I need 2 or 3 paragraphs on the below topic and replies to two peer posts listed below.

There are numerous cloud types that are often indicative, and even predictive, of specific storm types. Choose a cloud type or a storm type and describe it. Be sure to explain how it forms the weather we expect to experience when it is present. If you wish, you can even choose cloudless conditions! As always, make sure that you chose a topic that hasn’t yet been posted.

Peer Post 1:

I chose to research cirrocumulus clouds as they remind me of the upcoming winter season in Michigan. Cirrocumulus clouds are small puffs that normally appear in long rows at around 18,000 feet. These clouds are often white but can sometimes show as gray. If there are a lot of these clouds in the sky, they can resemble the scales of a fish – this instance would be called a “mackerel sky” (Cirrocumulus clouds, n.d.).
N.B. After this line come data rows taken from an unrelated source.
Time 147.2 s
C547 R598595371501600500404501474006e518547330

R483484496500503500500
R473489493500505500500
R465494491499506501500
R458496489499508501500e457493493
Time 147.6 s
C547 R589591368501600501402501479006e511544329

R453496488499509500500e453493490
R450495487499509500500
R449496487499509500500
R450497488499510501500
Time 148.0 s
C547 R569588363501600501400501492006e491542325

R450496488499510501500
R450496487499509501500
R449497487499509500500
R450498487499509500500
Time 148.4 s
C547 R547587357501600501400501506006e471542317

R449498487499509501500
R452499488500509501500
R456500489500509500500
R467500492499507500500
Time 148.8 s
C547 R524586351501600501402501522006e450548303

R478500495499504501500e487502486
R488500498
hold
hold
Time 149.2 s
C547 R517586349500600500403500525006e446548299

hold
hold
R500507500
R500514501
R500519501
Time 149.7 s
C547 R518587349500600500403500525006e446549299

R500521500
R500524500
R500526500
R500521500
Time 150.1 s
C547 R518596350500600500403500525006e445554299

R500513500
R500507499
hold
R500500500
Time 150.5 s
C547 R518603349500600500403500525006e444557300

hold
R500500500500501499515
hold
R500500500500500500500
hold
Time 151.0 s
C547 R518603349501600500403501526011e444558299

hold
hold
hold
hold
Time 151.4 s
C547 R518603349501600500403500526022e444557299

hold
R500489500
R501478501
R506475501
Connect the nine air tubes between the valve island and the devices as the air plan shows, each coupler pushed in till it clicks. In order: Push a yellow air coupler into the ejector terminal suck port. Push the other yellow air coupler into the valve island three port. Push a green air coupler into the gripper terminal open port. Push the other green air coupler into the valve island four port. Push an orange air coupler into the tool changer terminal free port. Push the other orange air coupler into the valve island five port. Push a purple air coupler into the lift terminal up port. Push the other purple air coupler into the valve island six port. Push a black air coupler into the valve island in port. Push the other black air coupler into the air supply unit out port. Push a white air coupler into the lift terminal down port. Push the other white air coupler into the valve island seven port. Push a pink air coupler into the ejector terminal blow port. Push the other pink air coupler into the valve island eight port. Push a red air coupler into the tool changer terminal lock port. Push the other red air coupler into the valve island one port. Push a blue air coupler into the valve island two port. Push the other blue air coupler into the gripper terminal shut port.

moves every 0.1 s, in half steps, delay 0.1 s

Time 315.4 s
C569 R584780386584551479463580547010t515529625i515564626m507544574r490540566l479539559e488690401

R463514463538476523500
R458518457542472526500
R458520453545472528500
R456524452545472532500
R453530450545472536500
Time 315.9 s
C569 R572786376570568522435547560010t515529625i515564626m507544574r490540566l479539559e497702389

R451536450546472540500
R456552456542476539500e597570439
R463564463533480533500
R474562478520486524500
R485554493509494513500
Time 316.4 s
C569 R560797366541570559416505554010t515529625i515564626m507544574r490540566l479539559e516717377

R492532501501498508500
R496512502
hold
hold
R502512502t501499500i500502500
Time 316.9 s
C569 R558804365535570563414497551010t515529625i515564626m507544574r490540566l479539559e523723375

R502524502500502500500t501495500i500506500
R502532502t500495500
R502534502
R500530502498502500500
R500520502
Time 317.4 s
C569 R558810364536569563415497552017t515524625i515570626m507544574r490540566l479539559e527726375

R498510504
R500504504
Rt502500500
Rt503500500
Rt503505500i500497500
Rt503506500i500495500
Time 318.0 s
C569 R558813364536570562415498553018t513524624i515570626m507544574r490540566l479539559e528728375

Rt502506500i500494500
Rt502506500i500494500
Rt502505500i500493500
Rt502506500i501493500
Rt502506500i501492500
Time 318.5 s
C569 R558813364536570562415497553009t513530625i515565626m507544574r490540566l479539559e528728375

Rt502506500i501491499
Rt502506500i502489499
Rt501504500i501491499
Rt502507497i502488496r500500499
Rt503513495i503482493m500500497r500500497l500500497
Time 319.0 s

Cirrocumulus clouds are composed of extremely cold water dropets or even ice crystals. The appearance of this type of cloud is a good indicator that a warm front may be approaching and rain may be possible within 36 hours (Cirrocumulus, n.d.)

Reference:

Cirrocumulus clouds. (n.d.). Retrieved October 17, 2016, from https://scied.ucar.edu/imagecontent/cirrocumulus-clouds

Cirrocumulus. (n.d.). Retrieved October 17, 2016, from http://www.weatheronline.co.uk/reports/wxfacts/Cirrocumulus.htm

Peer Post 2:

I decided to research cumulonimbus clouds, because my dad and I used to sit in the garage when I was a kid, to watch the rainstorms, thunderstorms, and hailstorms. Cumulonimbus clouds are associated with heavy rainfall, thunder, lightning, hail and tornadoes (Lutgens, Tarbuck & Tasa, 2014). Cumulus clouds are described as having a cauliflower structure (Lutgens et al, 2014). Cumulonimbus clouds produce precipitation by updrafts, where ice crystals form in the clouds, and as they drop they collect more water and drop to Earth (Lutgens et al, 2014). If these drops are still frozen they are hail, but most of the time they evaporate enough that it is just rain.

Lutgens, F. K., Tarbuck, E. J., & Tasa, D. (2014). Foundations of Earth Science (7th ed.) Upper Saddle River, NJ.